Digital tools cannot solve these structural challenges on their own. They do not create capacity or replace missing staff. However, the way clinical information is captured, shared, and reused can make a meaningful difference in how teams work under pressure.
In this article, we explore where interoperable digital tools can realistically support emergency care workflows, and how Better is contributing to this by introducing a new Emergency care bundle in Better Marketplace, designed to support everyday clinical work within today’s constraints.

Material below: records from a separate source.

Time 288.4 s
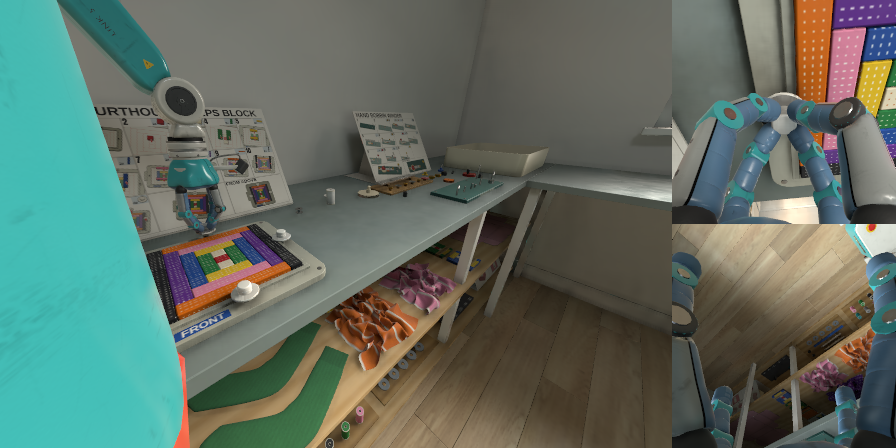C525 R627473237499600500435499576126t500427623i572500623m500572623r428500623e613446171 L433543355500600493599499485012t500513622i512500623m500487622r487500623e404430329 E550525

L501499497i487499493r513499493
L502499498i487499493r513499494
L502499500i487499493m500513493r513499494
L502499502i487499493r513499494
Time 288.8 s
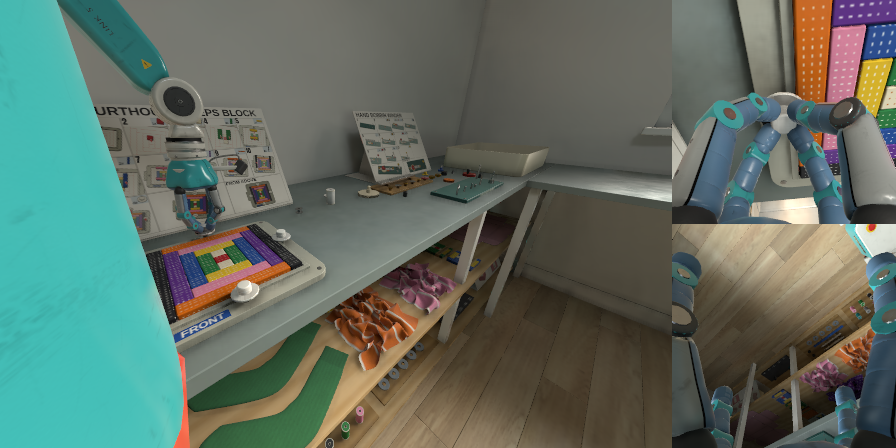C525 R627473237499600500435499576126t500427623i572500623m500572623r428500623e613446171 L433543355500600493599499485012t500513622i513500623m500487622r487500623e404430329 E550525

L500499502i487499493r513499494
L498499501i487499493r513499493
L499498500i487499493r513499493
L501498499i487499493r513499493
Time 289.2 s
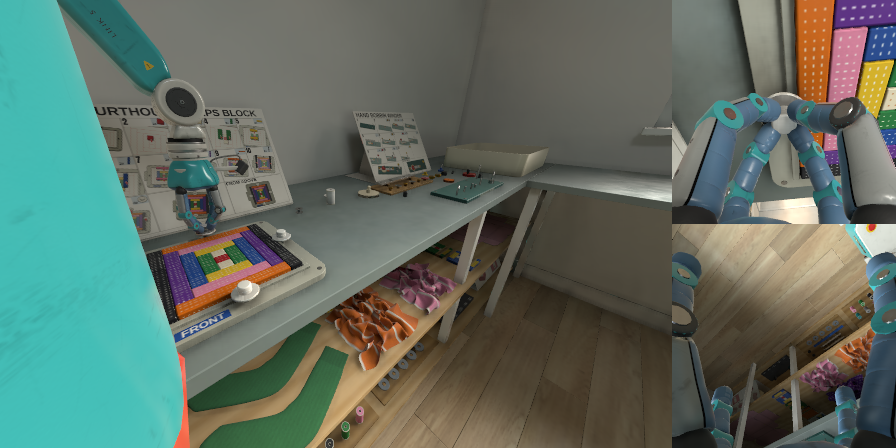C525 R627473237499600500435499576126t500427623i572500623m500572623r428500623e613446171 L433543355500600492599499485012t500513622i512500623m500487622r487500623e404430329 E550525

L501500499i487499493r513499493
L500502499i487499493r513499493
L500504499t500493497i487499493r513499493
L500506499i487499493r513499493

Growing pressures in emergency care
Emergency care is one of the most demanding areas of modern healthcare. Clinicians work in fast-paced, high-pressure settings, where they must assess patients quickly, prioritise care, and document decisions clearly, often while managing high patient volumes and limited resources. When demand exceeds capacity, one of the clearest signs of this strain is reflected in long waiting times for patients.

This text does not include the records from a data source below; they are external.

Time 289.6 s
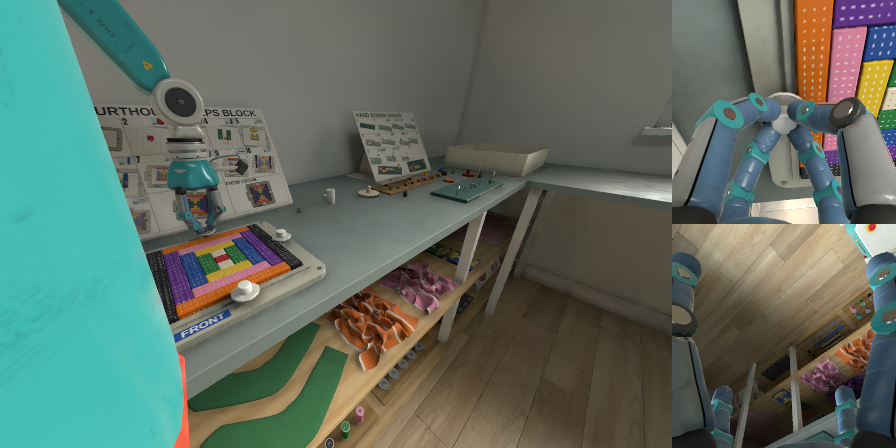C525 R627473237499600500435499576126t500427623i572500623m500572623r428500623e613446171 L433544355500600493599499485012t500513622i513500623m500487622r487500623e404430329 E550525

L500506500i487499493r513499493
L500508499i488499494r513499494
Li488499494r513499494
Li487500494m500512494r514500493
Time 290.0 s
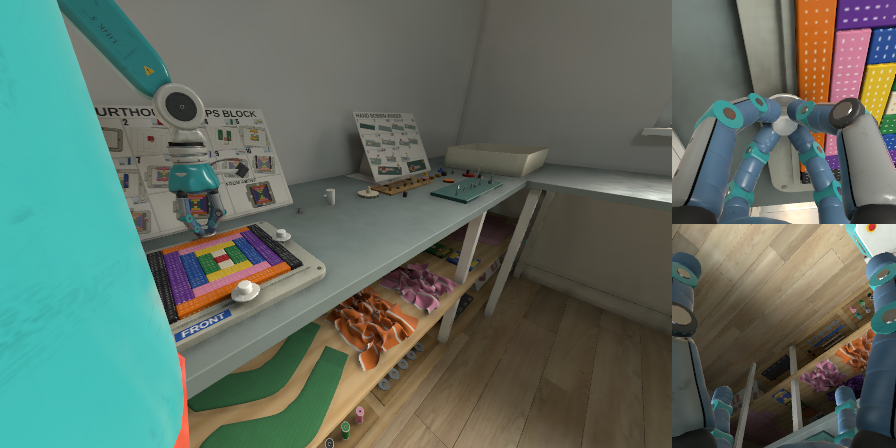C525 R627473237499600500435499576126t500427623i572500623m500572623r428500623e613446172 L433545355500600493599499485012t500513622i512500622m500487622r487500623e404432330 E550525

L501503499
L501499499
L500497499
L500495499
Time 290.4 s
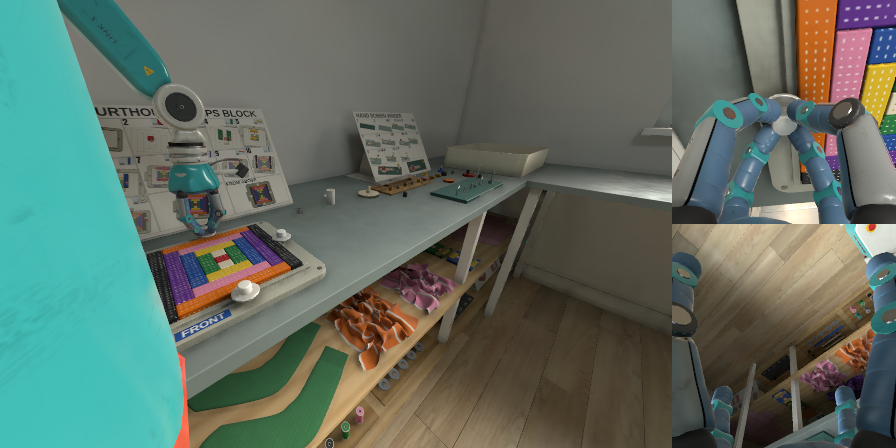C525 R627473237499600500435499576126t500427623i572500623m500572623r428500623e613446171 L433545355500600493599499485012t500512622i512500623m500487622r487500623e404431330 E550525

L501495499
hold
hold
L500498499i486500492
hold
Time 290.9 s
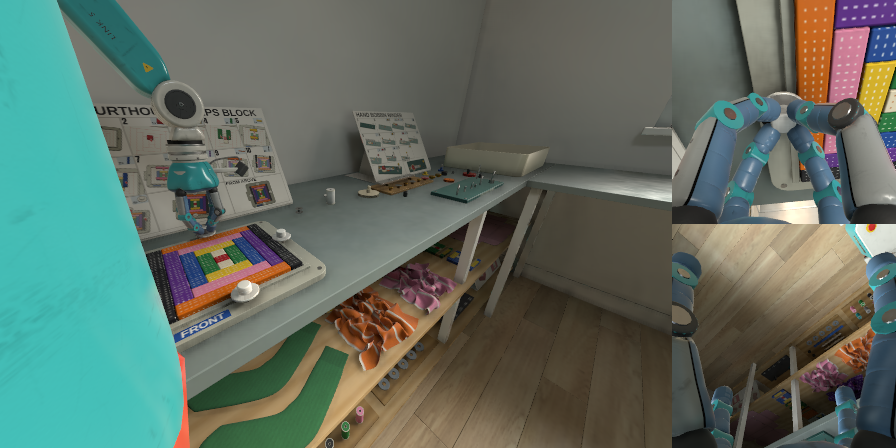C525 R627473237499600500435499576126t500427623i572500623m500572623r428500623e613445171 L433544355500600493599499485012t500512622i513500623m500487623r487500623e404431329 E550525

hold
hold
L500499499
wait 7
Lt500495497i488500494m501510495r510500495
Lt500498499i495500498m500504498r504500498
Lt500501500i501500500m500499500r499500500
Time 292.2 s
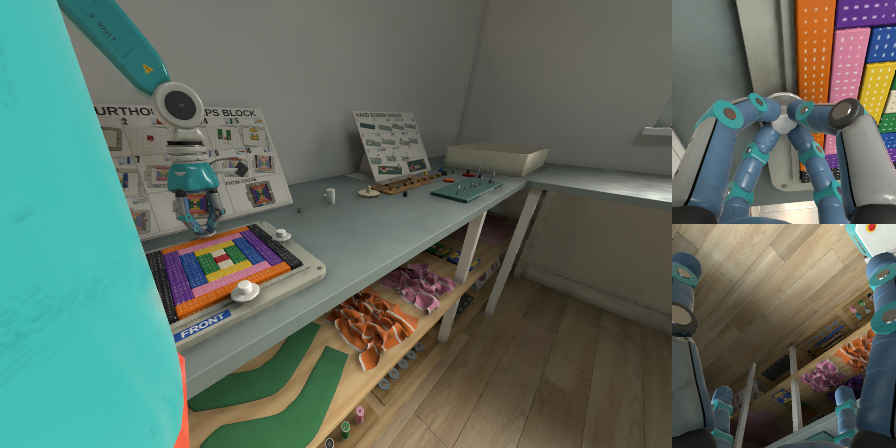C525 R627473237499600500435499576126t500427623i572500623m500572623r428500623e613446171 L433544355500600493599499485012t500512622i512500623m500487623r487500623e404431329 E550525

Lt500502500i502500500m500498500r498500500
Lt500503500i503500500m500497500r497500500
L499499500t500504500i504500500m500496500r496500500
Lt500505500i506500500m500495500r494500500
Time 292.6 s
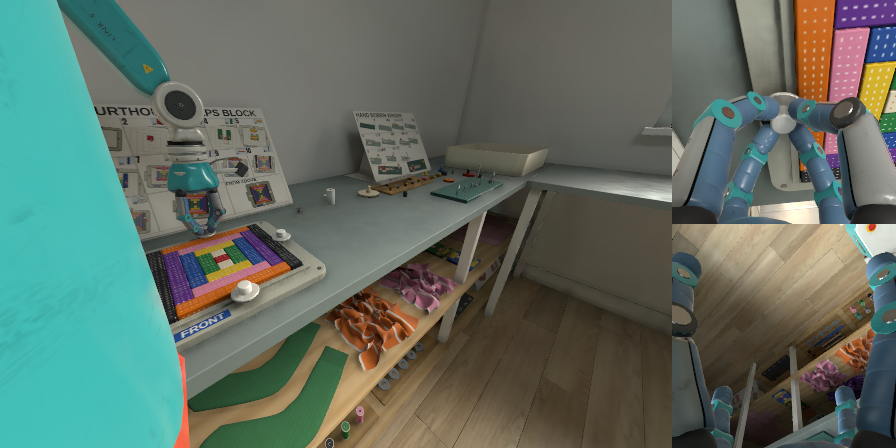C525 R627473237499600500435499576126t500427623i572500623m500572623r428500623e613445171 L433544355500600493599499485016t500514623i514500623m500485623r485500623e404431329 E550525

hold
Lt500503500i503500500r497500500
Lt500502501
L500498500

These prolonged waits are nothing new and are no longer an exception. National reports and media investigations increasingly describe long waiting times as a defining feature of emergency care across Europe. According to The Guardian, in the UK alone, more than one million older people each year wait longer than 12 hours in A&E (Accident and Emergency), many of them treated on trolleys in corridors. In Portugal, some hospital emergency departments have reported waiting times exceeding 30 hours, driven by staff shortages and closed units, as reported by Euronews. In Slovenia, reports from UKC Ljubljana describe elderly patients waiting more than 10 to 20 hours for admission, often unable to access basic care needs while waiting (RTV Slovenija).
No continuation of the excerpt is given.